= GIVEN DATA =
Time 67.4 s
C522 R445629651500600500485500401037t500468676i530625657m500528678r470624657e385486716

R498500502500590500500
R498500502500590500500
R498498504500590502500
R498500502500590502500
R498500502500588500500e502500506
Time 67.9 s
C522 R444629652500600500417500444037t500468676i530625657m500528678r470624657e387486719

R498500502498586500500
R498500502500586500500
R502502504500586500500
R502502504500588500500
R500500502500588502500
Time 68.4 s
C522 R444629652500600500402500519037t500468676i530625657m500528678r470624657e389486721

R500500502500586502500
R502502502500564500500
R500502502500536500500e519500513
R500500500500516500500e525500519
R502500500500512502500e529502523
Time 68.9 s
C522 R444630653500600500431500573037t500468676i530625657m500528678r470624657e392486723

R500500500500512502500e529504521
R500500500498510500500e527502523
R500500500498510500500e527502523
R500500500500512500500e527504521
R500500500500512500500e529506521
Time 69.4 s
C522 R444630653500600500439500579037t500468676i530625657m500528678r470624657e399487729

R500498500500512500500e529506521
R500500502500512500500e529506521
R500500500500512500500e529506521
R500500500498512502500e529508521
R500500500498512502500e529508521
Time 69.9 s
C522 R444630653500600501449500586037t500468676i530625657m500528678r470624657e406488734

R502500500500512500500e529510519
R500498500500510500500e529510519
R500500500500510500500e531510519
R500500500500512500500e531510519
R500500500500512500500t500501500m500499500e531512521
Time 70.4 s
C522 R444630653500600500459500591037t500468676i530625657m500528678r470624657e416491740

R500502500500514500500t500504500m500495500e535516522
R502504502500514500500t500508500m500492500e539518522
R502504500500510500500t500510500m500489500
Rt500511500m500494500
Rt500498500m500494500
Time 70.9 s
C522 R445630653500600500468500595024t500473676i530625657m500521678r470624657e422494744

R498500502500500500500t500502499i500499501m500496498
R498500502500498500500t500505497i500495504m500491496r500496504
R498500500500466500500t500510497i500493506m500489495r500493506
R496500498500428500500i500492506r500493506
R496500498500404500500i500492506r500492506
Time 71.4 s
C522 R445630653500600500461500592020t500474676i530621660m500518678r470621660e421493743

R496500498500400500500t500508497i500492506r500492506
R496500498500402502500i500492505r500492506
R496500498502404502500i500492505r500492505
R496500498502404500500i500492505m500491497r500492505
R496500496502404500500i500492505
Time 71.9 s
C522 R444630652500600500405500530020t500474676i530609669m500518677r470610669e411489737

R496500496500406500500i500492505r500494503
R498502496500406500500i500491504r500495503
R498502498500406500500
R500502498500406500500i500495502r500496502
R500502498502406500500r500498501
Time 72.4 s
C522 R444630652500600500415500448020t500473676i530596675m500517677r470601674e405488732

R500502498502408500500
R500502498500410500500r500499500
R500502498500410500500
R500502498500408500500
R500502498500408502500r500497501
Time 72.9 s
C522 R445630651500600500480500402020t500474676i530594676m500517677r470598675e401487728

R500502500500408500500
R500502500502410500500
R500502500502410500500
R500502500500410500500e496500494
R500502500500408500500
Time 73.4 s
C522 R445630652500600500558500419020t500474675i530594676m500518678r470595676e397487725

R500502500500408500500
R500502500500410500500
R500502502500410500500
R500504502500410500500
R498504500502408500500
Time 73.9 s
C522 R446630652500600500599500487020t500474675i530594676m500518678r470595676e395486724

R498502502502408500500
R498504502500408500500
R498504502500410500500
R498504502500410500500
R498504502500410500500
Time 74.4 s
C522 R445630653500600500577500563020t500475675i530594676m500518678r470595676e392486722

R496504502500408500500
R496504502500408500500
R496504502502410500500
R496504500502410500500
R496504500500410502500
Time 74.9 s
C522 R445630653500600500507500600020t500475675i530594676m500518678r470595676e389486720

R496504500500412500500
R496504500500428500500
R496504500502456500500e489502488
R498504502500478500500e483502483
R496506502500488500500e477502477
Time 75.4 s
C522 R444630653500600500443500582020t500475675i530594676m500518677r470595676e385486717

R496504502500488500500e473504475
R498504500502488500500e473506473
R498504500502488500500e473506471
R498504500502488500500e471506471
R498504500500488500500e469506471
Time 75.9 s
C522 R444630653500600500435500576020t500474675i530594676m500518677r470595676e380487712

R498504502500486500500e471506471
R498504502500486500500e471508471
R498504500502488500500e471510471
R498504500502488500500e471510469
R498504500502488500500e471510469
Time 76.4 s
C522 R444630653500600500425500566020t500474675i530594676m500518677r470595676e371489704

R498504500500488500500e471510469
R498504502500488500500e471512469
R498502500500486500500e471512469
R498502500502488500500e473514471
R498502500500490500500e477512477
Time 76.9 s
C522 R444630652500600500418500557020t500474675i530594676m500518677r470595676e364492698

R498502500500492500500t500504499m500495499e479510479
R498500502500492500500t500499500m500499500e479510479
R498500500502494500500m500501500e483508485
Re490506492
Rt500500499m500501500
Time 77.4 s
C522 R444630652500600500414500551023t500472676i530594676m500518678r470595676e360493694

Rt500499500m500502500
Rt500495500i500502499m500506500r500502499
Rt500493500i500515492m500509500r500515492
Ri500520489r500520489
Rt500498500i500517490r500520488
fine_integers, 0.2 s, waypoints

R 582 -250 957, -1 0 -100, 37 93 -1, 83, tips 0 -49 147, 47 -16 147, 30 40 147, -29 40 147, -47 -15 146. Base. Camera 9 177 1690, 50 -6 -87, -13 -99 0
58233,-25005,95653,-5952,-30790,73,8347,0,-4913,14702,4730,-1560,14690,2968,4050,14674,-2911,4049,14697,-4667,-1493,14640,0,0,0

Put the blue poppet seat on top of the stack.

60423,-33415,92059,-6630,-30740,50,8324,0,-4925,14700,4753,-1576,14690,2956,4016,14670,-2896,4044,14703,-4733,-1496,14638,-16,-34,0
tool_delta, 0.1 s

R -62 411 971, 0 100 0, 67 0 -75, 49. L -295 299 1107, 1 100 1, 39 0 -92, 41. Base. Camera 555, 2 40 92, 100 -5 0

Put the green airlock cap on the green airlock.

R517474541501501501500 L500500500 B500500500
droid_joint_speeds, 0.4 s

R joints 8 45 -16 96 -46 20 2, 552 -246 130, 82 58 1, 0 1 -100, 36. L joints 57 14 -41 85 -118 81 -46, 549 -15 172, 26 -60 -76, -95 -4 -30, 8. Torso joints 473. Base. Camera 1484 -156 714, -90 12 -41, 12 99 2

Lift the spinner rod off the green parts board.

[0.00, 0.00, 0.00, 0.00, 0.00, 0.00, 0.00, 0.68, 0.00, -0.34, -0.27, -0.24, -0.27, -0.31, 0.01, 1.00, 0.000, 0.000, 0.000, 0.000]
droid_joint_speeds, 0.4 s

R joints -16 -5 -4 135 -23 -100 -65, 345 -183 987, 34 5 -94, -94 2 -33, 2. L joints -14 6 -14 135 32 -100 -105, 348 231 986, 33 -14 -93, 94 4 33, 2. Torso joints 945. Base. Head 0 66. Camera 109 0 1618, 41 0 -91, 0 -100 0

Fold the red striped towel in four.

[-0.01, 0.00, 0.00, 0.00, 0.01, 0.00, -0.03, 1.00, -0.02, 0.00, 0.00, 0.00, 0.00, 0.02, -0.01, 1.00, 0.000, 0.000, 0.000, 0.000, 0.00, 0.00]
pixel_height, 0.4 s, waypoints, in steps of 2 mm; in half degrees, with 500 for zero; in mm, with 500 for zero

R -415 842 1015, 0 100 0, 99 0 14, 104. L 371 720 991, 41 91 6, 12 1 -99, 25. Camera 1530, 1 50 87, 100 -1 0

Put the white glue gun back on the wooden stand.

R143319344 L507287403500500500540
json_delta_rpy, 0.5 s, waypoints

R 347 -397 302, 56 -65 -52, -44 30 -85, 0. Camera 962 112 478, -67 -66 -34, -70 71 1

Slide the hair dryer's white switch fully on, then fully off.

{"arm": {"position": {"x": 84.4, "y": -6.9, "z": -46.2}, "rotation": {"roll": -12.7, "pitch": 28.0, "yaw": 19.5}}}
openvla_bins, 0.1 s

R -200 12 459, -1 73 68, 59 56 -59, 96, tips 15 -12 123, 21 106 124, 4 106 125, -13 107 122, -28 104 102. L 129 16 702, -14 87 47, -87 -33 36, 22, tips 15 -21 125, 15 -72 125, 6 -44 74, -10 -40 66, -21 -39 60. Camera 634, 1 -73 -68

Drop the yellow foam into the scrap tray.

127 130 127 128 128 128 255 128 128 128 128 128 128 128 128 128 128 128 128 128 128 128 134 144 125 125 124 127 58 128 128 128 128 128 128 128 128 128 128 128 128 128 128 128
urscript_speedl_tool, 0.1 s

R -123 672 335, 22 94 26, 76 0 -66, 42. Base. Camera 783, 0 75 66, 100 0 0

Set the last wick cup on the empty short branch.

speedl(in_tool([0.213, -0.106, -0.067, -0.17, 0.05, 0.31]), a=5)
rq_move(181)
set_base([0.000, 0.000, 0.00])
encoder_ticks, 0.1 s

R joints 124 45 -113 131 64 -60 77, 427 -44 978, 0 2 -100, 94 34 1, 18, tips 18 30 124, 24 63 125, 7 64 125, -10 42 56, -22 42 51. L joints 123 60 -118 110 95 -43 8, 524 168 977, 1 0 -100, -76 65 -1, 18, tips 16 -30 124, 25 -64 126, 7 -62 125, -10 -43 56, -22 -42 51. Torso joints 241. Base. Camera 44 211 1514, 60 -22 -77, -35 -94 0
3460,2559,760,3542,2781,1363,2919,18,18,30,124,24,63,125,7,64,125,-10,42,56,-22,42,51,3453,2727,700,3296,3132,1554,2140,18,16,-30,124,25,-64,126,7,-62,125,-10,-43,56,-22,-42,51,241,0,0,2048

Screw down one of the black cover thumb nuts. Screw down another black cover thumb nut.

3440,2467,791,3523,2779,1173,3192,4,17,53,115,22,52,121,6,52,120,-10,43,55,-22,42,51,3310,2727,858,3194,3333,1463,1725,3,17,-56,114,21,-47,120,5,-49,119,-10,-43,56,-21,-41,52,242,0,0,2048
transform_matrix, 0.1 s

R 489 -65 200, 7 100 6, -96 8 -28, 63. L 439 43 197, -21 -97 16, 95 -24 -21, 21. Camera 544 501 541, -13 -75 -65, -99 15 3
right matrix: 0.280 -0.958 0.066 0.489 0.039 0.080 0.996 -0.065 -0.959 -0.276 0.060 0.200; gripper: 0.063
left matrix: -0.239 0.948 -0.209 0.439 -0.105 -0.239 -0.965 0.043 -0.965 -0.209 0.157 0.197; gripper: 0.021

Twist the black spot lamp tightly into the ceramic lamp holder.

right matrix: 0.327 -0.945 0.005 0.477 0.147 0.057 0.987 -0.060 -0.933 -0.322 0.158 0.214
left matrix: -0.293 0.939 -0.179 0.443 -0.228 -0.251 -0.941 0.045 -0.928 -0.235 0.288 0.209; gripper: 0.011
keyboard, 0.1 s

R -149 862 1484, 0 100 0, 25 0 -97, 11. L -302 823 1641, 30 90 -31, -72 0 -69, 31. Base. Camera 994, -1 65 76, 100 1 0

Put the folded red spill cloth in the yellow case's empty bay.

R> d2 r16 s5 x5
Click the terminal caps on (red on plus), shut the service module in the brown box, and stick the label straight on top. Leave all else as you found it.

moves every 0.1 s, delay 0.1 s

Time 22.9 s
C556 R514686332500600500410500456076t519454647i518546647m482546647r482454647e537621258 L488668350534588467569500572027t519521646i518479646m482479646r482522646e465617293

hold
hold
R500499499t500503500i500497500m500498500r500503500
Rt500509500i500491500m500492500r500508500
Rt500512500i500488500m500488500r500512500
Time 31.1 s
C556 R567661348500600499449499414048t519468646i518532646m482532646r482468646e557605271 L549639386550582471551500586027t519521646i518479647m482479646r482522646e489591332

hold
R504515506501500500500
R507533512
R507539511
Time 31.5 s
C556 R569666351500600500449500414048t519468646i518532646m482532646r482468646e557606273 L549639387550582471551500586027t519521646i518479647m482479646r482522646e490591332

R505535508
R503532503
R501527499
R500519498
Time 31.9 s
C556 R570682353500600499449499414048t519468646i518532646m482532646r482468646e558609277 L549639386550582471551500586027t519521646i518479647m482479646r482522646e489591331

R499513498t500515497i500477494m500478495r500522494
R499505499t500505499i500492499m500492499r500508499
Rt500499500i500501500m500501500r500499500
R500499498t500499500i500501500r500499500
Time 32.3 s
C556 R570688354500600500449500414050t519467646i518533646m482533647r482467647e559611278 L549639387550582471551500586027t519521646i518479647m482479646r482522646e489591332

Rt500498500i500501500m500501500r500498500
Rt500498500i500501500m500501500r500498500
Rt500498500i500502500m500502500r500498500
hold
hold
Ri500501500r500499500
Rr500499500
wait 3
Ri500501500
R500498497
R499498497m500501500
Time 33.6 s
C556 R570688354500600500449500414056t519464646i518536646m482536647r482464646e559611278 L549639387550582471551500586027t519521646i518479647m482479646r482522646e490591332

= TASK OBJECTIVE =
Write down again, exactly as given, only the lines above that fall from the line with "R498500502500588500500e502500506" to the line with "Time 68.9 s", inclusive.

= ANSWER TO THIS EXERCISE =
R498500502500588500500e502500506
Time 67.9 s
C522 R444629652500600500417500444037t500468676i530625657m500528678r470624657e387486719

R498500502498586500500
R498500502500586500500
R502502504500586500500
R502502504500588500500
R500500502500588502500
Time 68.4 s
C522 R444629652500600500402500519037t500468676i530625657m500528678r470624657e389486721

R500500502500586502500
R502502502500564500500
R500502502500536500500e519500513
R500500500500516500500e525500519
R502500500500512502500e529502523
Time 68.9 s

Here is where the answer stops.